In this section, two concepts are combined. The first one are Ceph Pools. These pools are storage pools, logical pieces of your underlying disks. The same disks can be used by multiple pools, the partition is purely logical. Pools are also one of the units which can be used in setting permissions for Ceph auth.

One of the downsides of using Rook is that pools created through Rook cannot be used for different applications. As noted before, Ceph can provide storage in three forms: Block devices, CephFS as a POSIX compatible filesystem and S3 storage. In baremetal Ceph clusters, you can run multiple apps on the same pool. But in Rook, each pool can only be used for one of the three storage applications. Of course you can still create pools manually via the Ceph CLI and assign them to multiple apps. But then you lose one of Rooks biggest advantages: Declarative definition of Ceph.

The second concept are Kubernetes StorageClasses. Those, similar to e.g. IngressClasses, describe a specific form of storage that a user can request for their pod/volume.

I’m using all three storage types Ceph supplies, so I will define pools and storage classes for all of them.

RBDs

Let’s start with the RBD pool(s). RBDs are block devices as per the Linux definition. They’re raw buckets of bytes and look the same to Linux as your physical disks. Mounting them, in contrast to e.g. NFS exports, needs an extra step though. This step is mapping them, which creates the /dev/foo device. This can then be mounted, formatted with an FS and so on, similar to a normal disk. RBDs can be pretty efficient, especially with the exclusive-lock feature enabled, which allows the client to assume that they will never have to give up the lock on the RBD volume once acquired, until the device is unmapped again. For that reason, they’re my default volume. In my Rook setup, I have two pools, with two different storage classes. One based on my SSDs, and one based on my HDDs. Most volumes for my services will end up on the HDD pool, with a couple of exceptions like databases. And yes, I’ve been running a Postgres DB off of a Ceph RBD volume for almost three years now, without any issues, including power outages and the like.

Here, I will only show the SSD pool and storage class, as the HDD variant only has a different name and a different spec.deviceClass. So here we go:

cephBlockPools:
  - name: rbd-fast
    spec:
      replicated:
        size: 2
      failureDomain: host
      deviceClass: ssd
      parameters:
        min_size: "1"
    storageClass:
      name: rbd-fast
      enabled: true
      isDefault: false
      reclaimPolicy: Retain
      allowVolumeExpansion: true
      volumeBindingMode: "Immediate"
      parameters:
        imageFeatures: "layering,exclusive-lock,object-map,fast-diff"
        csi.storage.k8s.io/fstype: ext4
        csi.storage.k8s.io/provisioner-secret-name: rook-csi-rbd-provisioner
        csi.storage.k8s.io/provisioner-secret-namespace: "{{ .Release.Namespace }}"
        csi.storage.k8s.io/controller-expand-secret-name: rook-csi-rbd-provisioner
        csi.storage.k8s.io/controller-expand-secret-namespace: "{{ .Release.Namespace }}"
        csi.storage.k8s.io/node-stage-secret-name: rook-csi-rbd-node
        csi.storage.k8s.io/node-stage-secret-namespace: "{{ .Release.Namespace }}"
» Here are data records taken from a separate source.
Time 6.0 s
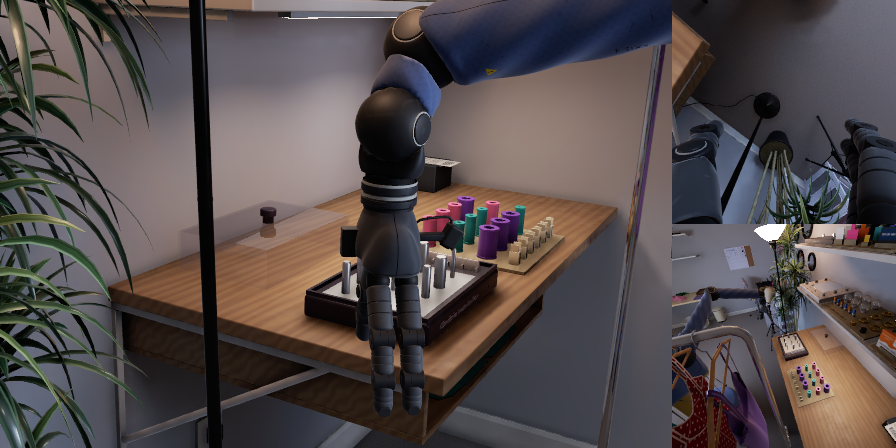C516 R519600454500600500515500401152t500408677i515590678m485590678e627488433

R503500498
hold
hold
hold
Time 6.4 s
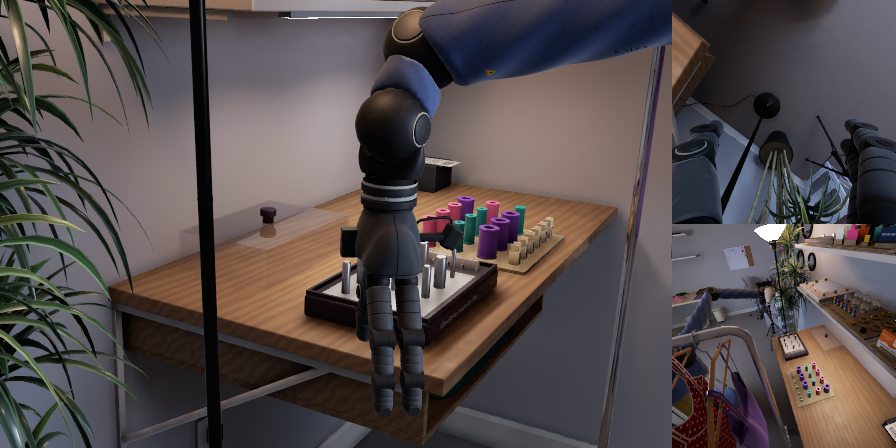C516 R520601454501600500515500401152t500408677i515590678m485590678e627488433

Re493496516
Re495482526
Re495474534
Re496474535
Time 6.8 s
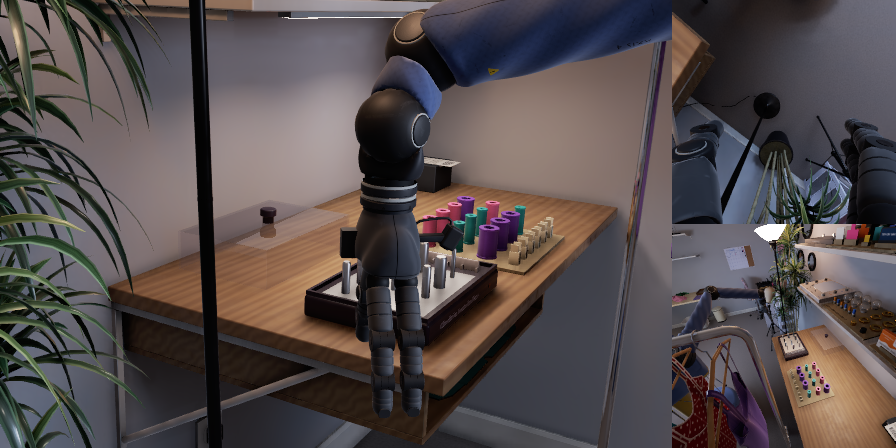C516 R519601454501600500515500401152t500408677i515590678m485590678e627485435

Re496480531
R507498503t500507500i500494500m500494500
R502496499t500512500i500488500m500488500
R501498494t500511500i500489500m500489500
Let’s start with the pool. I’m running all of my pools as replicated pools, with size “2”. This way I have redundancy, including for whole-host failures via the failureDomain: host setting. This forces Ceph to store both replicas of an object on two different hosts. I’m also giving a min_size: "1". This tells Ceph to continue operating as normal even when one of the two replicas is gone. That’s a little bit unsafe, but ensures that my systems continue running, even when the host with the other replica goes down, for maintenance or through sheer stupidity on my side. 😅

Then there’s the storage class. I’ve got the isDefault option disabled for all of my storage classes, so that I always have to explicitly chose one. I’m just wired in such a way that I prefer explicit values to defaults. 🤷 The reclaimPolicy is a very important option. It determines what happens when a Kubernetes persistent volume is removed. With the setting Retain, the underlying Ceph volume is retained and needs to be removed separately. As I’m still a bit unfamiliar with k8s, I find it prudent to set Retain on all of my storage classes. 😅

Next, the allowVolumeExpansion option does what it says: It allows existing volumes to be enlarged. The volumeBindingMode option defines when the volume is created. With the Immediate value, the Ceph volume will be created when the PVC is deployed in the cluster. With the WaitForFirstCustomer value, the Ceph volume would only be created once the first pod using it is created.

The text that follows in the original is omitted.